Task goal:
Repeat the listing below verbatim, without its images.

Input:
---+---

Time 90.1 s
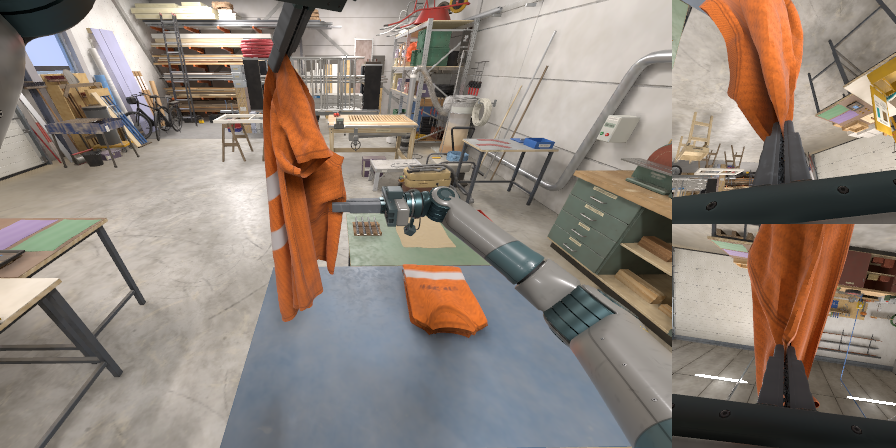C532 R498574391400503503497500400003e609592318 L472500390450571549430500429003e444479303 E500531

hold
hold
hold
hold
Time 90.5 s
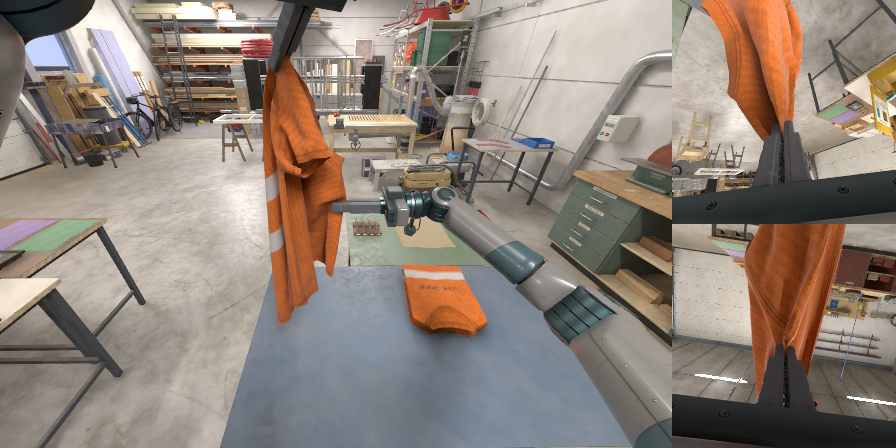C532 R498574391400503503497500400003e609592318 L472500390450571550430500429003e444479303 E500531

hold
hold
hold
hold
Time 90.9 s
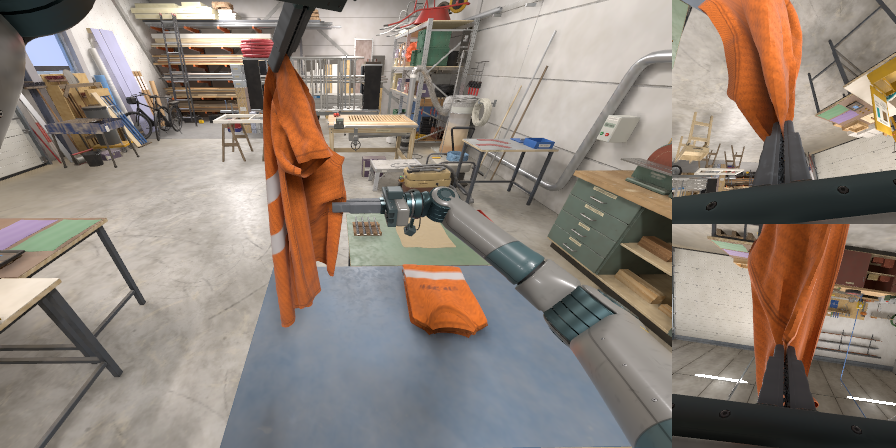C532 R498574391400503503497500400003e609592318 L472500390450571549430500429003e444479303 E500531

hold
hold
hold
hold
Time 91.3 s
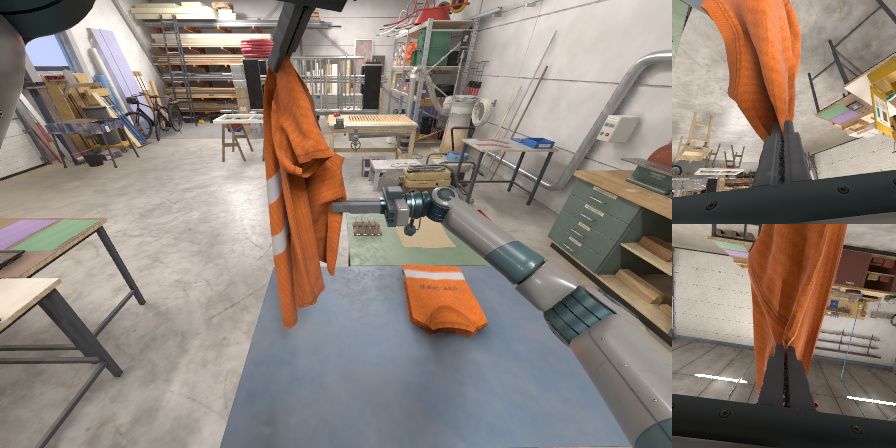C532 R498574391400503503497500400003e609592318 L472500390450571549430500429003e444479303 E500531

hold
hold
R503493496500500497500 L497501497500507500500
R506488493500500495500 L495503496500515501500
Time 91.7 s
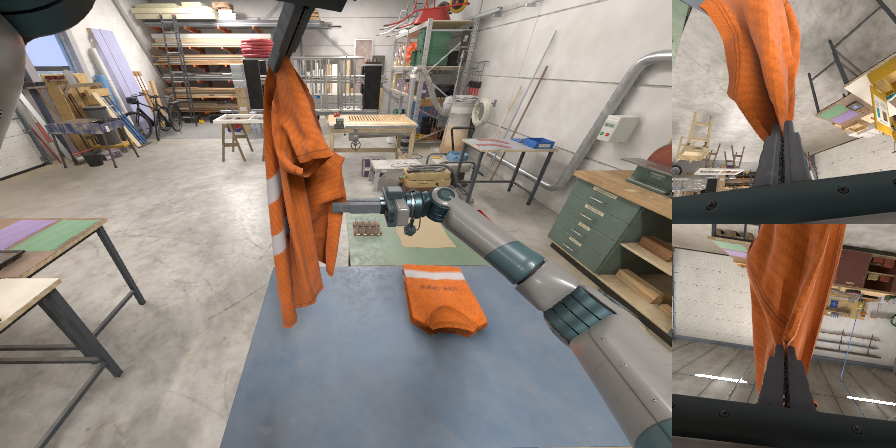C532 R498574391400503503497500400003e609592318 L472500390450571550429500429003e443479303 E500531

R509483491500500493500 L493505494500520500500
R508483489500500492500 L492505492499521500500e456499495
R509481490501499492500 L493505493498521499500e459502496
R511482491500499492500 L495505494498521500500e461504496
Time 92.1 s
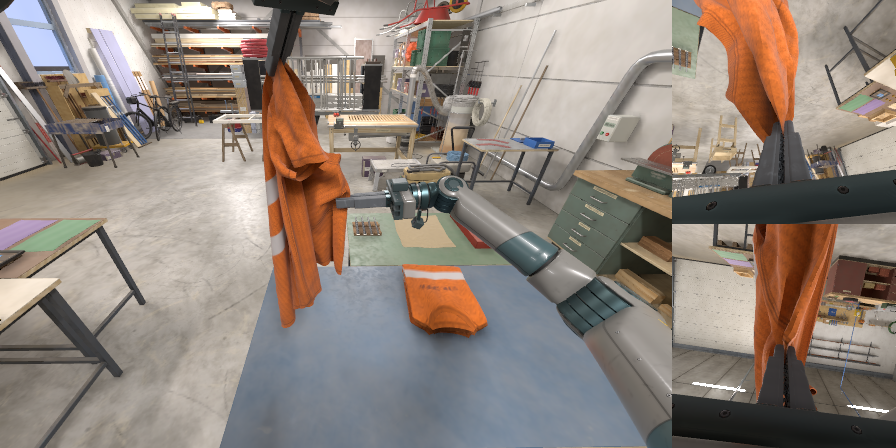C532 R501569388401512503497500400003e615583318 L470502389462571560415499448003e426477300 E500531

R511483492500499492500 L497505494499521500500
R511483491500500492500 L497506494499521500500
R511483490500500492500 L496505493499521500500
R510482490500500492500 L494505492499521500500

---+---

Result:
Time 90.1 s
C532 R498574391400503503497500400003e609592318 L472500390450571549430500429003e444479303 E500531

hold
hold
hold
hold
Time 90.5 s
C532 R498574391400503503497500400003e609592318 L472500390450571550430500429003e444479303 E500531

hold
hold
hold
hold
Time 90.9 s
C532 R498574391400503503497500400003e609592318 L472500390450571549430500429003e444479303 E500531

hold
hold
hold
hold
Time 91.3 s
C532 R498574391400503503497500400003e609592318 L472500390450571549430500429003e444479303 E500531

hold
hold
R503493496500500497500 L497501497500507500500
R506488493500500495500 L495503496500515501500
Time 91.7 s
C532 R498574391400503503497500400003e609592318 L472500390450571550429500429003e443479303 E500531

R509483491500500493500 L493505494500520500500
R508483489500500492500 L492505492499521500500e456499495
R509481490501499492500 L493505493498521499500e459502496
R511482491500499492500 L495505494498521500500e461504496
Time 92.1 s
C532 R501569388401512503497500400003e615583318 L470502389462571560415499448003e426477300 E500531

R511483492500499492500 L497505494499521500500
R511483491500500492500 L497506494499521500500
R511483490500500492500 L496505493499521500500
R510482490500500492500 L494505492499521500500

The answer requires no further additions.